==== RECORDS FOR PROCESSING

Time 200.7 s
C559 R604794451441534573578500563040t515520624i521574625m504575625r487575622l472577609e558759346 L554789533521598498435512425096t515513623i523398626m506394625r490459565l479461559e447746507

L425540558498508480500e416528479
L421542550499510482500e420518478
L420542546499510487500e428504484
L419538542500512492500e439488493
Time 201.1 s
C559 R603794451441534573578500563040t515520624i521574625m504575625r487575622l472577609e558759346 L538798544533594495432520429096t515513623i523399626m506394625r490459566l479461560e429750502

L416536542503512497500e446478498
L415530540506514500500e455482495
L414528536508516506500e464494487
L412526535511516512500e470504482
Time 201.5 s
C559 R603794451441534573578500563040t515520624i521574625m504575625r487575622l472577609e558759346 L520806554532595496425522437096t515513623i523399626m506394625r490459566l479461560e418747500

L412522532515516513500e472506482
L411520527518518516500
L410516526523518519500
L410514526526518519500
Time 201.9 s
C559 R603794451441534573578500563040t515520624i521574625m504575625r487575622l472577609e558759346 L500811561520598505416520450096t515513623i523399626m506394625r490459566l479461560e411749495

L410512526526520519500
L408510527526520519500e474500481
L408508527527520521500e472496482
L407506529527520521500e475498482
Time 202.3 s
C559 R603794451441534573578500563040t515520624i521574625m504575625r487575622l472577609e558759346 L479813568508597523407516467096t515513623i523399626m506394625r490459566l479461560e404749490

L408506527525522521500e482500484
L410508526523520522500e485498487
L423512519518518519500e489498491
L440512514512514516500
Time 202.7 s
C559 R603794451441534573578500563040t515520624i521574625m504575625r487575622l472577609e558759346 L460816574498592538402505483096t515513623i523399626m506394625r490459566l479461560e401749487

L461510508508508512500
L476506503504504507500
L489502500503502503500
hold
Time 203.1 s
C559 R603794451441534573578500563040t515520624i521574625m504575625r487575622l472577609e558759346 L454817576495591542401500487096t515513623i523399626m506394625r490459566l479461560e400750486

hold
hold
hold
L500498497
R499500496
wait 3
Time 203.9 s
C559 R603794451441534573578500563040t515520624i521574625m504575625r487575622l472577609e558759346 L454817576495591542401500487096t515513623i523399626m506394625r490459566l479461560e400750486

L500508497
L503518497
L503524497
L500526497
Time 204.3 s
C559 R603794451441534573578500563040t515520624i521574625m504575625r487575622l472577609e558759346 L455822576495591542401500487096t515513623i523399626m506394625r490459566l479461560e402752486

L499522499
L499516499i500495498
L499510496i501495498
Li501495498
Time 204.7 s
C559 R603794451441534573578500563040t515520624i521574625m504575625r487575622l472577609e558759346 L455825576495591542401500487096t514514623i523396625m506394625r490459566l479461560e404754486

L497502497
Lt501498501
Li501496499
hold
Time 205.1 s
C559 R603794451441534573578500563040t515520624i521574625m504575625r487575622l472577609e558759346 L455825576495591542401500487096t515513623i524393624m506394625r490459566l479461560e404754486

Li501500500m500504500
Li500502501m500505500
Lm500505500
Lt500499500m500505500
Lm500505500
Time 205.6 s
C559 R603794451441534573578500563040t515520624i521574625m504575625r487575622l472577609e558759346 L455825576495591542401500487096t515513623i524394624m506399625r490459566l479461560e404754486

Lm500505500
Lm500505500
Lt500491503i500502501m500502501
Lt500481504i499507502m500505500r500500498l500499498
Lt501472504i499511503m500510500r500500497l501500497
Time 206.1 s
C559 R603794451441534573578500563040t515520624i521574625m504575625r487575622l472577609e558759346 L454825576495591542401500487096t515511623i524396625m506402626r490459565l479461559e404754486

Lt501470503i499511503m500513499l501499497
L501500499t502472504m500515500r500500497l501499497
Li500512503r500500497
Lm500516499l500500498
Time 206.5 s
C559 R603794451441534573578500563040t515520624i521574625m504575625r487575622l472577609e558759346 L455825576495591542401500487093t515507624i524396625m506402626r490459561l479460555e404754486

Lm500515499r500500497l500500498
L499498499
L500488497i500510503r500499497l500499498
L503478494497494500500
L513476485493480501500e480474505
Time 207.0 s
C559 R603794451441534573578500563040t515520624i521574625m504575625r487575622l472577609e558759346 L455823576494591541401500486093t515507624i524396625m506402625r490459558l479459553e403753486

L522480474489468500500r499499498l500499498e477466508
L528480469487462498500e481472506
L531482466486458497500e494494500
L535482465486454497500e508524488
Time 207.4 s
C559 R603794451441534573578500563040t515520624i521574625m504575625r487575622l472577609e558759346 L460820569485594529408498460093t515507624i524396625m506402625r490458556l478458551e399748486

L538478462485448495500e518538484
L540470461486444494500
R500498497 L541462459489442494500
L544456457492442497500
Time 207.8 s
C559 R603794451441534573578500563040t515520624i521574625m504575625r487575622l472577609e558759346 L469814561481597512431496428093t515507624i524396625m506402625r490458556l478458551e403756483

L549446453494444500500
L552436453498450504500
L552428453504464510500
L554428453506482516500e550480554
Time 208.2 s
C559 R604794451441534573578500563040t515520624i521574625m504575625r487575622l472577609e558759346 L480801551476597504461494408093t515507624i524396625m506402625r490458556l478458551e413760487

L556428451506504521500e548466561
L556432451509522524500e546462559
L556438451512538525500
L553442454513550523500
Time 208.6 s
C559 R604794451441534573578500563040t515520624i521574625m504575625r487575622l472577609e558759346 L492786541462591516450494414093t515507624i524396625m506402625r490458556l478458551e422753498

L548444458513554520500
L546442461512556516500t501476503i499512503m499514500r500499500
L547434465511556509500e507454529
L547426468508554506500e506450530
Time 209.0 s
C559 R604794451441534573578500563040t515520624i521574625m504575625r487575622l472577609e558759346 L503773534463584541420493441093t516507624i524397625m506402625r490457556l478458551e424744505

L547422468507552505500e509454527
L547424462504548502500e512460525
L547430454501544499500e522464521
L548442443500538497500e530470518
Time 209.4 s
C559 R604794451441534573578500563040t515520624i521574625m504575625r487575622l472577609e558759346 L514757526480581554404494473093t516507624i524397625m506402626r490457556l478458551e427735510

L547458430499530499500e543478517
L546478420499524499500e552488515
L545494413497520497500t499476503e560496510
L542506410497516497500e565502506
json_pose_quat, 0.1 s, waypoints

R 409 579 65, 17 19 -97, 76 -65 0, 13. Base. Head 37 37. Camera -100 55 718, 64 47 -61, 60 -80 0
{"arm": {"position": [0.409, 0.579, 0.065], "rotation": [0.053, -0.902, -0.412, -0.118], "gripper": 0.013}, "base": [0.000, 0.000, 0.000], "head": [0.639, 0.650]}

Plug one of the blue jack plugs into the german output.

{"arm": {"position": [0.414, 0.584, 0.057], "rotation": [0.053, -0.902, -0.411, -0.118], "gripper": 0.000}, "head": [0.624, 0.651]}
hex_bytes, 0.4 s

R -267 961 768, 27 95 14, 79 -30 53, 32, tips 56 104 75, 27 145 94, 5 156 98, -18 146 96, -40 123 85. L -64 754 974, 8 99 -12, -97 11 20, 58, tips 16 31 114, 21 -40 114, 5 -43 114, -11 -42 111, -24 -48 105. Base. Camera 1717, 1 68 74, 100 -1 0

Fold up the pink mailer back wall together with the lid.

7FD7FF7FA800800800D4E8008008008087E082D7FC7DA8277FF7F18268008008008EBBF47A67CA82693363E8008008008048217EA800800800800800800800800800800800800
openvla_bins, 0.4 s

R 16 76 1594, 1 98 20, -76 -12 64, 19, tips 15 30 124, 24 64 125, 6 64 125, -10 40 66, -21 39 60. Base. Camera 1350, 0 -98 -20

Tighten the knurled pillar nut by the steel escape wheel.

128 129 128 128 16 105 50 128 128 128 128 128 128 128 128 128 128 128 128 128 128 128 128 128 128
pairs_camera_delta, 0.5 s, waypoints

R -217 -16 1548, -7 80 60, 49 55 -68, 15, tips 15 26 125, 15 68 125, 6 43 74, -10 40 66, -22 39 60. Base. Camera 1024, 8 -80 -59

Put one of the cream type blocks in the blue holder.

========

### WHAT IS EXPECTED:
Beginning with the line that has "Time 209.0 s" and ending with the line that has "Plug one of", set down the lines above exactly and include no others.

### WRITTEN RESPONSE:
Time 209.0 s
C559 R604794451441534573578500563040t515520624i521574625m504575625r487575622l472577609e558759346 L503773534463584541420493441093t516507624i524397625m506402625r490457556l478458551e424744505

L547422468507552505500e509454527
L547424462504548502500e512460525
L547430454501544499500e522464521
L548442443500538497500e530470518
Time 209.4 s
C559 R604794451441534573578500563040t515520624i521574625m504575625r487575622l472577609e558759346 L514757526480581554404494473093t516507624i524397625m506402626r490457556l478458551e427735510

L547458430499530499500e543478517
L546478420499524499500e552488515
L545494413497520497500t499476503e560496510
L542506410497516497500e565502506
json_pose_quat, 0.1 s, waypoints

R 409 579 65, 17 19 -97, 76 -65 0, 13. Base. Head 37 37. Camera -100 55 718, 64 47 -61, 60 -80 0
{"arm": {"position": [0.409, 0.579, 0.065], "rotation": [0.053, -0.902, -0.412, -0.118], "gripper": 0.013}, "base": [0.000, 0.000, 0.000], "head": [0.639, 0.650]}

Plug one of the blue jack plugs into the german output.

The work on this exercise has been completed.